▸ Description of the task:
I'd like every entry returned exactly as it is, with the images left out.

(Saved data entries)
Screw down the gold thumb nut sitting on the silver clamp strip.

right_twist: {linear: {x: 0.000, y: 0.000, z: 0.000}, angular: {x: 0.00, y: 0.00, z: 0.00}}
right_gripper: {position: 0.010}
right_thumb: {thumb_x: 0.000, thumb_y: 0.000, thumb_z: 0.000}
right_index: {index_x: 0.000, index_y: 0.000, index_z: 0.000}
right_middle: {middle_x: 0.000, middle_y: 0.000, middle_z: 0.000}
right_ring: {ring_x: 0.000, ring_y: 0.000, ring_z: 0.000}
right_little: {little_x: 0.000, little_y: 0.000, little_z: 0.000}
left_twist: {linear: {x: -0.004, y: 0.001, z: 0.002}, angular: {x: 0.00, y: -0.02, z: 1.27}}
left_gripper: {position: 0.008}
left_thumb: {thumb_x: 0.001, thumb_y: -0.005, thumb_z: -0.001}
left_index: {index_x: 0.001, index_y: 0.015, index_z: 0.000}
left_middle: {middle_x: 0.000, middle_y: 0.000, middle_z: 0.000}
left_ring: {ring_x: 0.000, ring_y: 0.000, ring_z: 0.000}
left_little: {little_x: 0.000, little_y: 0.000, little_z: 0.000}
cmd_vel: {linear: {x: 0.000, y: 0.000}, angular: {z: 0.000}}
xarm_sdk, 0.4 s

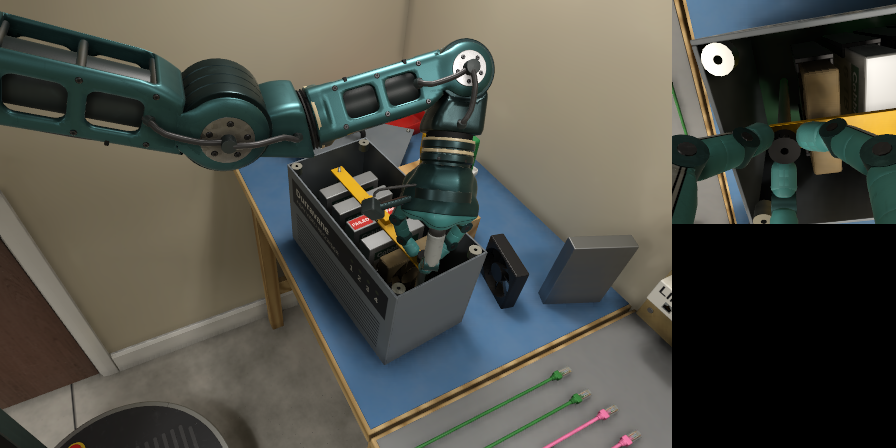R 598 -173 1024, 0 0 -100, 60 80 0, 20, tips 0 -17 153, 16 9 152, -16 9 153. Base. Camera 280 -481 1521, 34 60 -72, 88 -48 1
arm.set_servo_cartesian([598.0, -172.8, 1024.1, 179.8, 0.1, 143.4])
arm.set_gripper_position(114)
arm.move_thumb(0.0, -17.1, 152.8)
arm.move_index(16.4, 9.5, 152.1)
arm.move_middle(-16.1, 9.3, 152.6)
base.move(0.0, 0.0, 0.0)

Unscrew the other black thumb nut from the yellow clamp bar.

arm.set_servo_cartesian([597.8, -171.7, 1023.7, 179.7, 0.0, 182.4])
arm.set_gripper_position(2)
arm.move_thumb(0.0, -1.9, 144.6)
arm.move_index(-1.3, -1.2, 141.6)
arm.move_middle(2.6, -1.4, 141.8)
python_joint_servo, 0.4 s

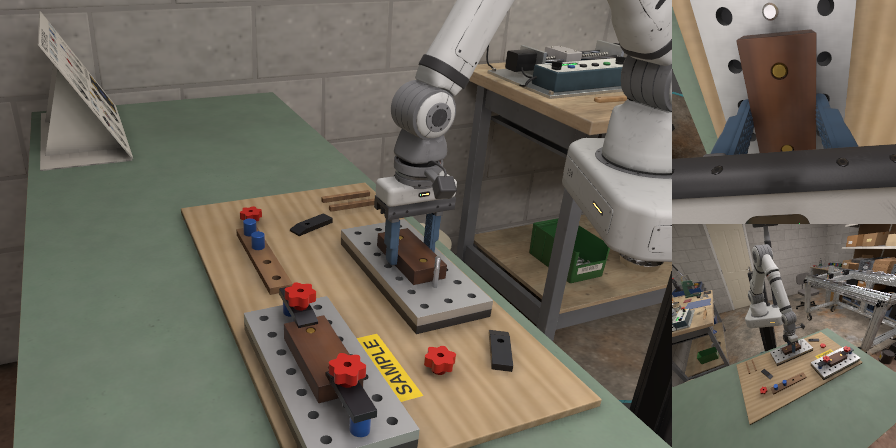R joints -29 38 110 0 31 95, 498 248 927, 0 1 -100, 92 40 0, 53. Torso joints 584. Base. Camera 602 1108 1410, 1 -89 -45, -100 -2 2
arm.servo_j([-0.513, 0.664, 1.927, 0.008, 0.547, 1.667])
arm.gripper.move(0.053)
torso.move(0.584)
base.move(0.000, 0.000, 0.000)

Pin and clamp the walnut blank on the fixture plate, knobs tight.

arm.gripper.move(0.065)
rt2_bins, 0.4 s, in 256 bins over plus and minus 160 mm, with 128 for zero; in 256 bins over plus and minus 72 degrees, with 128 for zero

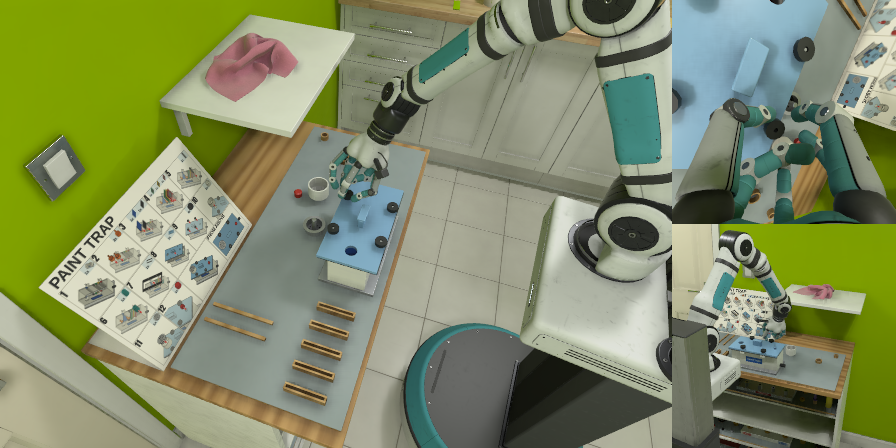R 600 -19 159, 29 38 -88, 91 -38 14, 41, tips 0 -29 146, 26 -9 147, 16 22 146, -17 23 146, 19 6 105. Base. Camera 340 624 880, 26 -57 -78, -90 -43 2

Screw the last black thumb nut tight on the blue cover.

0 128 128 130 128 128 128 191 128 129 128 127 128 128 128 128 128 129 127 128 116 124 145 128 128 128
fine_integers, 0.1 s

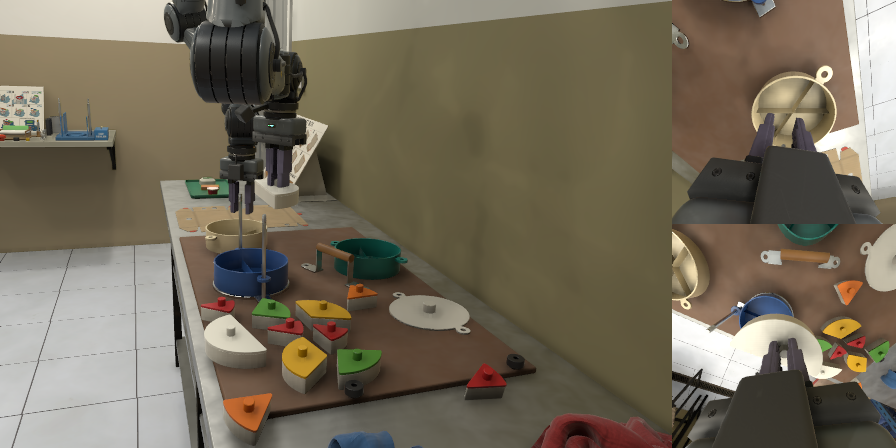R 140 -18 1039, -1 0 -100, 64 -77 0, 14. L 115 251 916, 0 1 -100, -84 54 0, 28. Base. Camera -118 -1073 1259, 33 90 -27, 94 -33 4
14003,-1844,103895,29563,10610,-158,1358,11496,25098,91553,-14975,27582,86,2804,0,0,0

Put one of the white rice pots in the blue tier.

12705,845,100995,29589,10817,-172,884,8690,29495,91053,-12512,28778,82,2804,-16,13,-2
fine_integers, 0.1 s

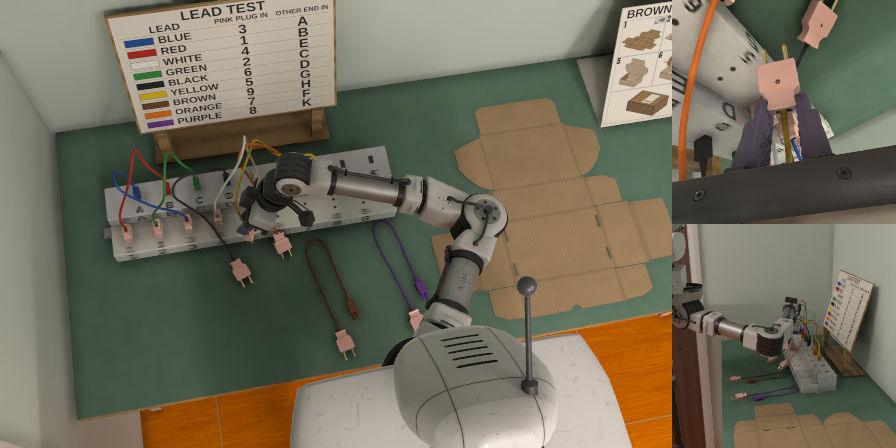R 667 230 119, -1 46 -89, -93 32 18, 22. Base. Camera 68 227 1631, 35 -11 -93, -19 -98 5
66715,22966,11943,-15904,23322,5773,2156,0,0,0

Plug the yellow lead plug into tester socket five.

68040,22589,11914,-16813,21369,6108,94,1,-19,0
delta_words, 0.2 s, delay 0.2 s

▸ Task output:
Screw down the gold thumb nut sitting on the silver clamp strip.

right_twist: {linear: {x: 0.000, y: 0.000, z: 0.000}, angular: {x: 0.00, y: 0.00, z: 0.00}}
right_gripper: {position: 0.010}
right_thumb: {thumb_x: 0.000, thumb_y: 0.000, thumb_z: 0.000}
right_index: {index_x: 0.000, index_y: 0.000, index_z: 0.000}
right_middle: {middle_x: 0.000, middle_y: 0.000, middle_z: 0.000}
right_ring: {ring_x: 0.000, ring_y: 0.000, ring_z: 0.000}
right_little: {little_x: 0.000, little_y: 0.000, little_z: 0.000}
left_twist: {linear: {x: -0.004, y: 0.001, z: 0.002}, angular: {x: 0.00, y: -0.02, z: 1.27}}
left_gripper: {position: 0.008}
left_thumb: {thumb_x: 0.001, thumb_y: -0.005, thumb_z: -0.001}
left_index: {index_x: 0.001, index_y: 0.015, index_z: 0.000}
left_middle: {middle_x: 0.000, middle_y: 0.000, middle_z: 0.000}
left_ring: {ring_x: 0.000, ring_y: 0.000, ring_z: 0.000}
left_little: {little_x: 0.000, little_y: 0.000, little_z: 0.000}
cmd_vel: {linear: {x: 0.000, y: 0.000}, angular: {z: 0.000}}
xarm_sdk, 0.4 s

R 598 -173 1024, 0 0 -100, 60 80 0, 20, tips 0 -17 153, 16 9 152, -16 9 153. Base. Camera 280 -481 1521, 34 60 -72, 88 -48 1
arm.set_servo_cartesian([598.0, -172.8, 1024.1, 179.8, 0.1, 143.4])
arm.set_gripper_position(114)
arm.move_thumb(0.0, -17.1, 152.8)
arm.move_index(16.4, 9.5, 152.1)
arm.move_middle(-16.1, 9.3, 152.6)
base.move(0.0, 0.0, 0.0)

Unscrew the other black thumb nut from the yellow clamp bar.

arm.set_servo_cartesian([597.8, -171.7, 1023.7, 179.7, 0.0, 182.4])
arm.set_gripper_position(2)
arm.move_thumb(0.0, -1.9, 144.6)
arm.move_index(-1.3, -1.2, 141.6)
arm.move_middle(2.6, -1.4, 141.8)
python_joint_servo, 0.4 s

R joints -29 38 110 0 31 95, 498 248 927, 0 1 -100, 92 40 0, 53. Torso joints 584. Base. Camera 602 1108 1410, 1 -89 -45, -100 -2 2
arm.servo_j([-0.513, 0.664, 1.927, 0.008, 0.547, 1.667])
arm.gripper.move(0.053)
torso.move(0.584)
base.move(0.000, 0.000, 0.000)

Pin and clamp the walnut blank on the fixture plate, knobs tight.

arm.gripper.move(0.065)
rt2_bins, 0.4 s, in 256 bins over plus and minus 160 mm, with 128 for zero; in 256 bins over plus and minus 72 degrees, with 128 for zero

R 600 -19 159, 29 38 -88, 91 -38 14, 41, tips 0 -29 146, 26 -9 147, 16 22 146, -17 23 146, 19 6 105. Base. Camera 340 624 880, 26 -57 -78, -90 -43 2

Screw the last black thumb nut tight on the blue cover.

0 128 128 130 128 128 128 191 128 129 128 127 128 128 128 128 128 129 127 128 116 124 145 128 128 128
fine_integers, 0.1 s

R 140 -18 1039, -1 0 -100, 64 -77 0, 14. L 115 251 916, 0 1 -100, -84 54 0, 28. Base. Camera -118 -1073 1259, 33 90 -27, 94 -33 4
14003,-1844,103895,29563,10610,-158,1358,11496,25098,91553,-14975,27582,86,2804,0,0,0

Put one of the white rice pots in the blue tier.

12705,845,100995,29589,10817,-172,884,8690,29495,91053,-12512,28778,82,2804,-16,13,-2
fine_integers, 0.1 s

R 667 230 119, -1 46 -89, -93 32 18, 22. Base. Camera 68 227 1631, 35 -11 -93, -19 -98 5
66715,22966,11943,-15904,23322,5773,2156,0,0,0

Plug the yellow lead plug into tester socket five.

68040,22589,11914,-16813,21369,6108,94,1,-19,0
delta_words, 0.2 s, delay 0.2 s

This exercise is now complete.